Deputy Wilson Walker

Sgt. Kenneth “Eddie” Hayes

Det. David White

Deputy Benjamin “Ben” Zirbel

Sgt. Eric Twisdale

Deputy Clint Seagle

Chief Derek Asdot

The Clay County Sheriff’s Office honored the memories of 11 of its deputies and sheriffs who died in the line of duty, as well as Green Cove Springs Police Chief Asdot during the annual ceremony.

National Police Week was created in 1962. There are more than 23,000 names engraved on the National Law Enforcement Officers Memorial Wall. The first recorded death of a deputy who died in the line of duty was in 1786.

The first death in Clay County was on May 10, 1894, when Sheriff Peeler was shot while trying to break up an argument between two men at a train station.

“We will not allow the memories of your loved ones to fade,” Sheriff Michelle Cook said.

Charles Shinolser, who formed the Northeast Florida Concerns of Police Survivors after his son was killed in 1988 while riding his motorcycle to work for the Jacksonville Sheriff’s Office, was the keynote speaker.

Shinolser said when his son died was “the day that changed my life forever.”

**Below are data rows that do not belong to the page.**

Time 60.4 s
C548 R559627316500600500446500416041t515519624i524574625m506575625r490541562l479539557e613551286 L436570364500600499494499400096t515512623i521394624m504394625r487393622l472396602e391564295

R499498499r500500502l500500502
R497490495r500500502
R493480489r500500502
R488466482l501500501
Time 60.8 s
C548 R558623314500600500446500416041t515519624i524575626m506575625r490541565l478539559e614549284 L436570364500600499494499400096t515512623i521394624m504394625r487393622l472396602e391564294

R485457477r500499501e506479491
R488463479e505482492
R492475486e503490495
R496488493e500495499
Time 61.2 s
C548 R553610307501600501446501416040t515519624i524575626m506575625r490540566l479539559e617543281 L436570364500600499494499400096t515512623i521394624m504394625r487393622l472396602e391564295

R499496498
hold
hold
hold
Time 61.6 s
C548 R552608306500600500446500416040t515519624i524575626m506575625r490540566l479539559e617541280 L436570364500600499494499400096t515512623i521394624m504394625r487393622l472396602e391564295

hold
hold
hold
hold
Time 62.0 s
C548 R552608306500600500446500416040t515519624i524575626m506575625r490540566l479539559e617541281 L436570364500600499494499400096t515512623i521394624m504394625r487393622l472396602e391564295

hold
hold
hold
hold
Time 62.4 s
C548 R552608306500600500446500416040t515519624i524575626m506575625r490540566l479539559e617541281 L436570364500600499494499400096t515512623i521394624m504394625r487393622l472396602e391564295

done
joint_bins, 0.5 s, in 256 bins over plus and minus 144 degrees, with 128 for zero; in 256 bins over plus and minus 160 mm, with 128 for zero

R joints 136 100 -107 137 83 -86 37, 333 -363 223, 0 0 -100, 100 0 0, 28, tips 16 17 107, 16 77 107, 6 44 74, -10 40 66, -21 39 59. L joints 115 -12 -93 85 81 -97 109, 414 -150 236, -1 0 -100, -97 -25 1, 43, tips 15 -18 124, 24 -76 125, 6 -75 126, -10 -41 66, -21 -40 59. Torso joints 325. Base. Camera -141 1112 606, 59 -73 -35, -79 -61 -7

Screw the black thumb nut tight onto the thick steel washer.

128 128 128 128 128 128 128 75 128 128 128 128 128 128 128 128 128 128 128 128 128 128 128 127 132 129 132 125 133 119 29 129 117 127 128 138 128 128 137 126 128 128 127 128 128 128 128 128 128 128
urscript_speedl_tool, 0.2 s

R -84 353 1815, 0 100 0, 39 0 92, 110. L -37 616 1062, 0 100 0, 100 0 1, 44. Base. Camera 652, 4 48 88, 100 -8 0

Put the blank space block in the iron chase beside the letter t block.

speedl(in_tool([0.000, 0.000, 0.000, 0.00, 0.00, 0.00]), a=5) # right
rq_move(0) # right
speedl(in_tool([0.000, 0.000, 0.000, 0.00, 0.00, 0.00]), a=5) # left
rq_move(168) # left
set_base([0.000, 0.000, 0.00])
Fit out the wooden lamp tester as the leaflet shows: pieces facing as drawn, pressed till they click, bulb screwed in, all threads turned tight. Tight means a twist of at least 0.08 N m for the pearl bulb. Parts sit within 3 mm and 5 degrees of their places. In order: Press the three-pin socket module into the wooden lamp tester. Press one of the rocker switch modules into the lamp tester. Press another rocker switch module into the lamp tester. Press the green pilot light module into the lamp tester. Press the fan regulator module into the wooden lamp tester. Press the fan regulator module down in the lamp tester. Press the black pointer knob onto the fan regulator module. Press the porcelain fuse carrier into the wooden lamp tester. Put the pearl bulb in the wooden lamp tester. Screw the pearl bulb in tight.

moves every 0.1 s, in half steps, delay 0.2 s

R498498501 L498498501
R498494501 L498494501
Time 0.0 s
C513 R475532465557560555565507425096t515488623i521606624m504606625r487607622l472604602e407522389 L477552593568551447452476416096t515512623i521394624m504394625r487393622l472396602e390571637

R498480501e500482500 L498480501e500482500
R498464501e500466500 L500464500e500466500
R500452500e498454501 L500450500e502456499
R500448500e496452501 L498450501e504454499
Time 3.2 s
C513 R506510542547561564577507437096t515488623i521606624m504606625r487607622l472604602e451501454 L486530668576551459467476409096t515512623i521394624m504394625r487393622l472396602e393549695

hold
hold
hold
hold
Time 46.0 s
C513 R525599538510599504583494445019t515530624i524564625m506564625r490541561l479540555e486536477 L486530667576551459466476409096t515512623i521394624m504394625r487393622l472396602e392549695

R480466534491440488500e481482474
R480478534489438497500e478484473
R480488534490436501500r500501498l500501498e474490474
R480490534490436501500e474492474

There are 21 counties in Northeast Florida COPS, Shinolser said, and Clay County was the first to join.

In addition to CCSO, Green Cove Springs and Orange Park police departments and representatives from Nassau, Jacksonville and the St. Johns sheriff’s office attended.

The ceremony included the presentation of colors, lowering of the flag to half-staff, roll call of the fallen, a moment of silence announced by county dispatchers to all deputies and officers, a 21-gun salute and the playing of “Taps.”

Northeast florida Concerns of Police Survivors Charles Shinolser. Son, Charles Ray Shinolser died Dec. 14, 1988. Hit by a truck and killed while riding his motorcycle to work. He recorded a song to raise money for a national memorial for officers killed in the line of duty.